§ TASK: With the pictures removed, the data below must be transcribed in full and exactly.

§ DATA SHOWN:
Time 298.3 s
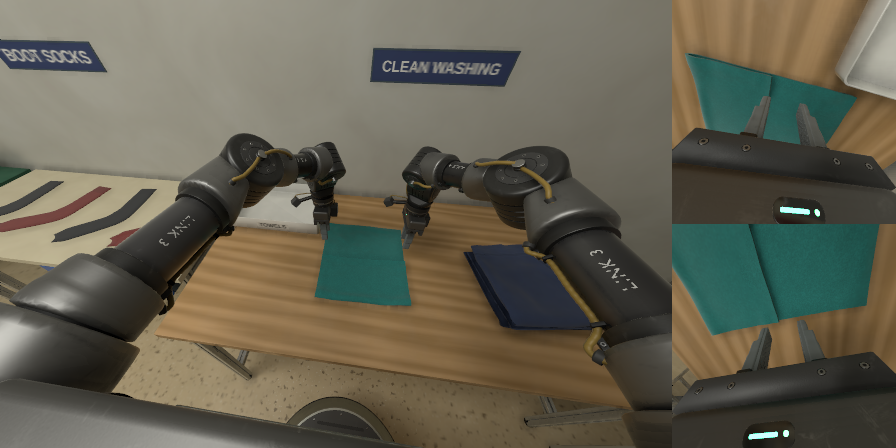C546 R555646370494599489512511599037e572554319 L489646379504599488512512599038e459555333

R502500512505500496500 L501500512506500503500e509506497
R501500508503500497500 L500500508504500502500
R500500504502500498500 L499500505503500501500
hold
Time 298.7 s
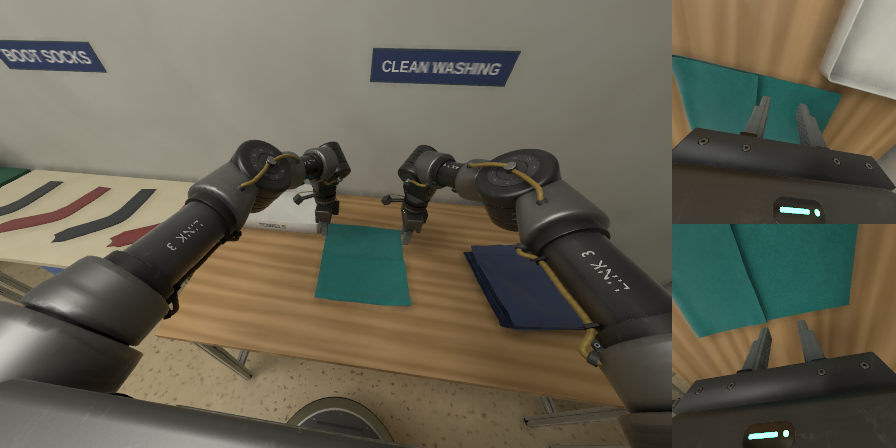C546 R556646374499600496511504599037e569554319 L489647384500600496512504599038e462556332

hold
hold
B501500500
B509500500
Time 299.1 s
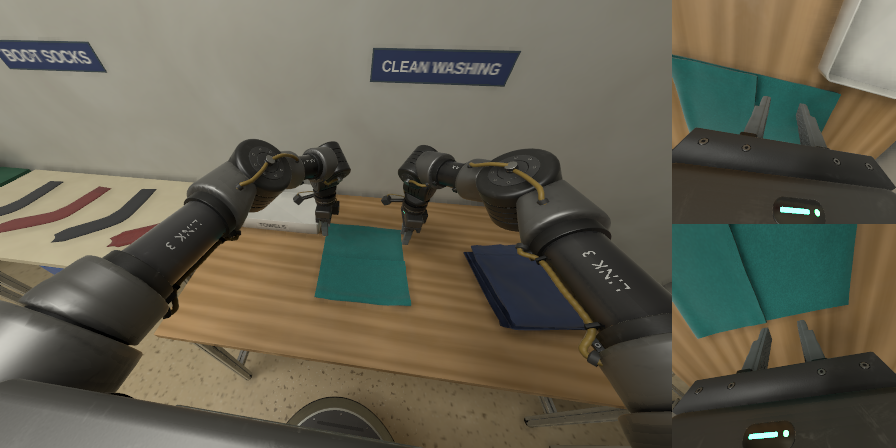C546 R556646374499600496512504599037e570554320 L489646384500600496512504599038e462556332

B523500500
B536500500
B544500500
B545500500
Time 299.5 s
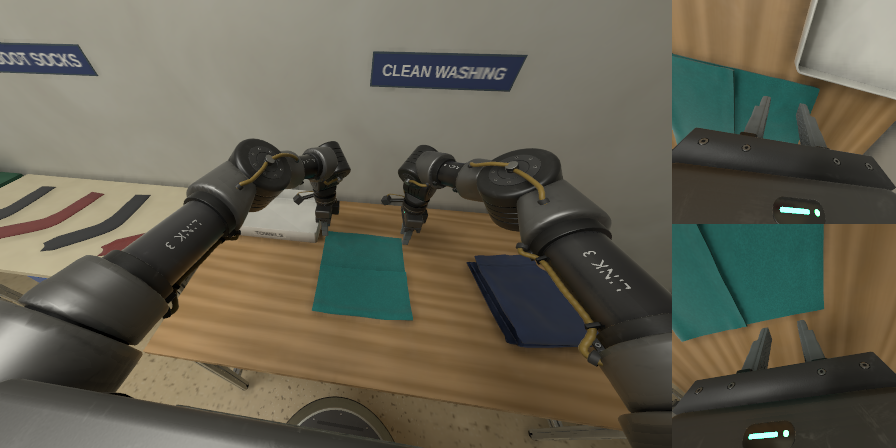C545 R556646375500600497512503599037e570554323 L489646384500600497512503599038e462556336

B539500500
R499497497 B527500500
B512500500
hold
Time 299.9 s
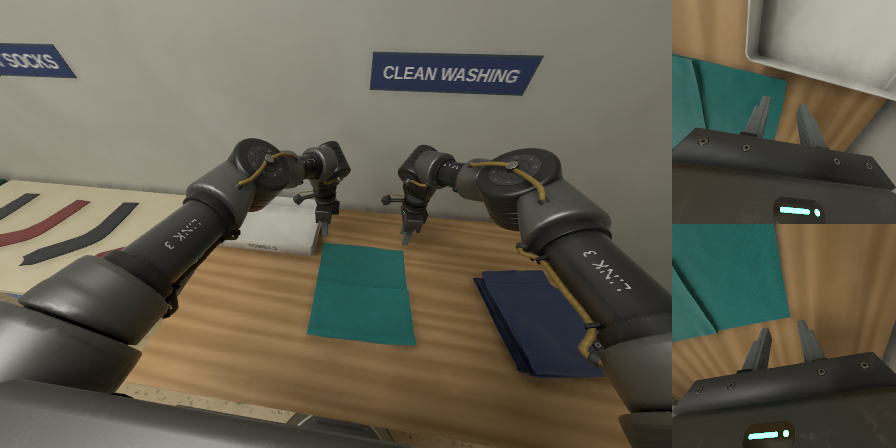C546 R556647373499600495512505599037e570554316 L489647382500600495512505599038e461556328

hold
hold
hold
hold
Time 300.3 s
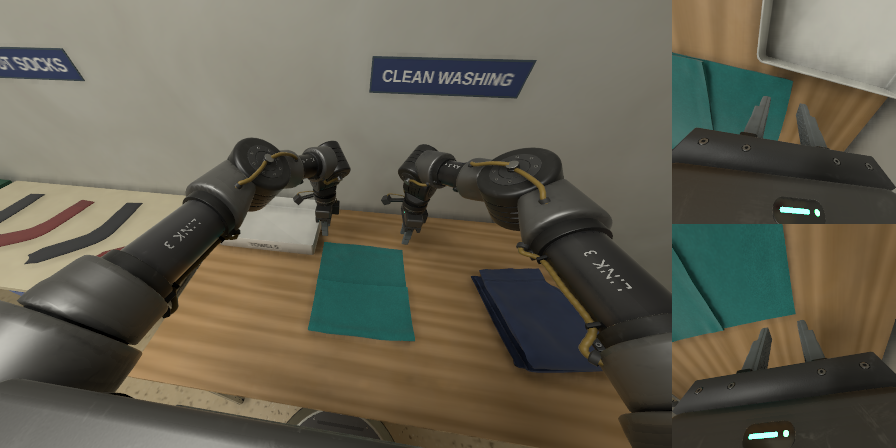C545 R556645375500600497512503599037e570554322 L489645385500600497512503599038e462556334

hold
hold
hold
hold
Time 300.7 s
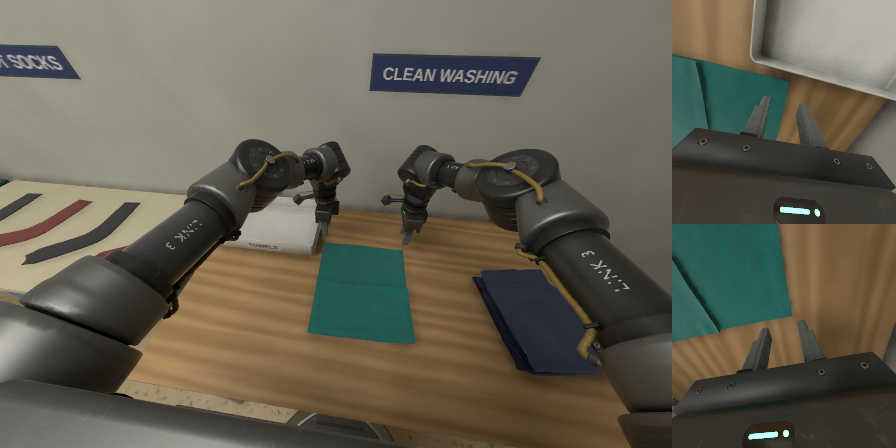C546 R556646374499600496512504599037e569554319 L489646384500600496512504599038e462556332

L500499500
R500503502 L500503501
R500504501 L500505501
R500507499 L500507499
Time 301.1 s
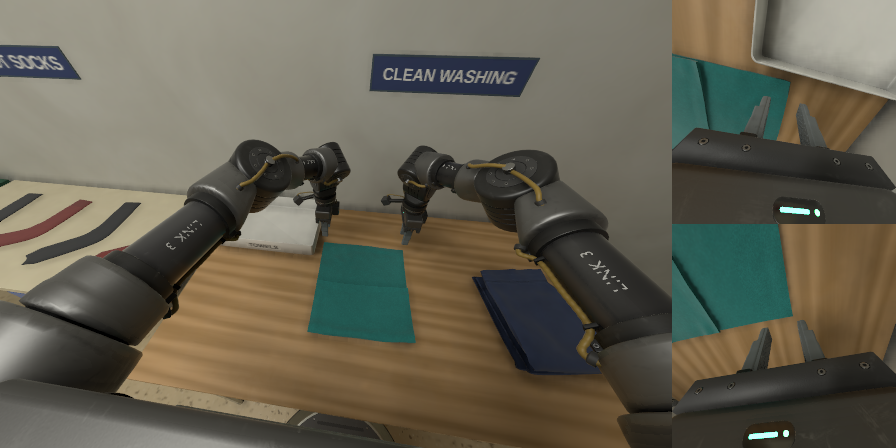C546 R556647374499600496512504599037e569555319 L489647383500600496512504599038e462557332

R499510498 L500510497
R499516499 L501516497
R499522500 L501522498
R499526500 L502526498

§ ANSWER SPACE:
Time 298.3 s
C546 R555646370494599489512511599037e572554319 L489646379504599488512512599038e459555333

R502500512505500496500 L501500512506500503500e509506497
R501500508503500497500 L500500508504500502500
R500500504502500498500 L499500505503500501500
hold
Time 298.7 s
C546 R556646374499600496511504599037e569554319 L489647384500600496512504599038e462556332

hold
hold
B501500500
B509500500
Time 299.1 s
C546 R556646374499600496512504599037e570554320 L489646384500600496512504599038e462556332

B523500500
B536500500
B544500500
B545500500
Time 299.5 s
C545 R556646375500600497512503599037e570554323 L489646384500600497512503599038e462556336

B539500500
R499497497 B527500500
B512500500
hold
Time 299.9 s
C546 R556647373499600495512505599037e570554316 L489647382500600495512505599038e461556328

hold
hold
hold
hold
Time 300.3 s
C545 R556645375500600497512503599037e570554322 L489645385500600497512503599038e462556334

hold
hold
hold
hold
Time 300.7 s
C546 R556646374499600496512504599037e569554319 L489646384500600496512504599038e462556332

L500499500
R500503502 L500503501
R500504501 L500505501
R500507499 L500507499
Time 301.1 s
C546 R556647374499600496512504599037e569555319 L489647383500600496512504599038e462557332

R499510498 L500510497
R499516499 L501516497
R499522500 L501522498
R499526500 L502526498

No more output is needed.